How to Efficiently Use LINQ Intersect in C# with Large Collections
Why This is Important
When you work with large datasets in C#, performance and memory can quickly become a concern. The LINQ Intersect method might look straightforward, but the way you use it can make a big difference.
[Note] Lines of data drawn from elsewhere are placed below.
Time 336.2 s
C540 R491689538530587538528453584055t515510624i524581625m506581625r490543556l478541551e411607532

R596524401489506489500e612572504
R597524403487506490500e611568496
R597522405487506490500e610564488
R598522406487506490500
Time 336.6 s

Depending on which list you call it on, your code can either run smoothly or end up using more time and memory than necessary.
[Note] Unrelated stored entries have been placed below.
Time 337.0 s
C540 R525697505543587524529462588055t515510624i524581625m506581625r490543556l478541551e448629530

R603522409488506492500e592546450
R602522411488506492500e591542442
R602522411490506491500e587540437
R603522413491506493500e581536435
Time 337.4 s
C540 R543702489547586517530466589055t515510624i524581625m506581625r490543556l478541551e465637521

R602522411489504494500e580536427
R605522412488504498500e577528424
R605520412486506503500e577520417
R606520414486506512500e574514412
By understanding how Intersect works, you can write faster, more efficient C# code that handles big collections with ease.
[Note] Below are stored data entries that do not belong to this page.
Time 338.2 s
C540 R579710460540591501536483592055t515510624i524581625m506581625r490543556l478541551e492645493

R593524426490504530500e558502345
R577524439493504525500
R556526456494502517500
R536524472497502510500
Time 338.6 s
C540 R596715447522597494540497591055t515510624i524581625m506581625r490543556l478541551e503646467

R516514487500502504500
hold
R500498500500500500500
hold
Understanding this helps you:
- Write efficient code for large collections.
- Avoid hidden performance pitfalls.
- Make better design decisions in real-world applications.
How Intersect Works
The LINQ Intersect method works like this:
- Builds a
HashSet<T>from the sequence passed as the parameter. - Iterates over the calling sequence, checking if each element exists in the
HashSet. - Returns the unique intersection (removes duplicates by default).
Complexity Analysis
- Building a
HashSetof sizek→ O(k) time + memory forkelements. - Iterating over sequence of size
l→ O(l) membership checks.
Total → O(n + m) where n and m are sizes of the two lists.
Optimal Choice
Both orders are asymptotically the same, but constants matter:
- The
HashSetshould be built from the smaller collection (less memory + faster build). - The larger collection should be the one being iterated over.
Example
using System;
using System.Collections.Generic;
using System.Diagnostics;
using System.Linq;
class Program
{
static void Main()
{
// Large list (n = 1,000,000)
var list1 = Enumerable.Range(1, 1_000_000).ToList();
// Smaller list (m = 1,000)
var list2 = Enumerable.Range(500_000, 1_000).ToList();
var sw = new Stopwatch();
// Case 1: Larger list calls Intersect()
sw.Start();
var result1 = list1.Intersect(list2).ToList();
sw.Stop();
Console.WriteLine($"list1.Intersect(list2) => {sw.ElapsedMilliseconds} ms, Count = {result1.Count}");
// Case 2: Smaller list calls Intersect()
sw.Restart();
var result2 = list2.Intersect(list1).ToList();
sw.Stop();
Console.WriteLine($"list2.Intersect(list1) => {sw.ElapsedMilliseconds} ms, Count = {result2.Count}");
}
}
Output
list1.Intersect(list2) => 29 ms, Count = 1000
list2.Intersect(list1) => 42 ms, Count = 1000
Rule of Thumb
Always call .Intersect() on the larger collection, passing the smaller one as the parameter.
This ensures:
-
Smaller HashSet build → less memory usage.
-
Faster execution, especially for large datasets.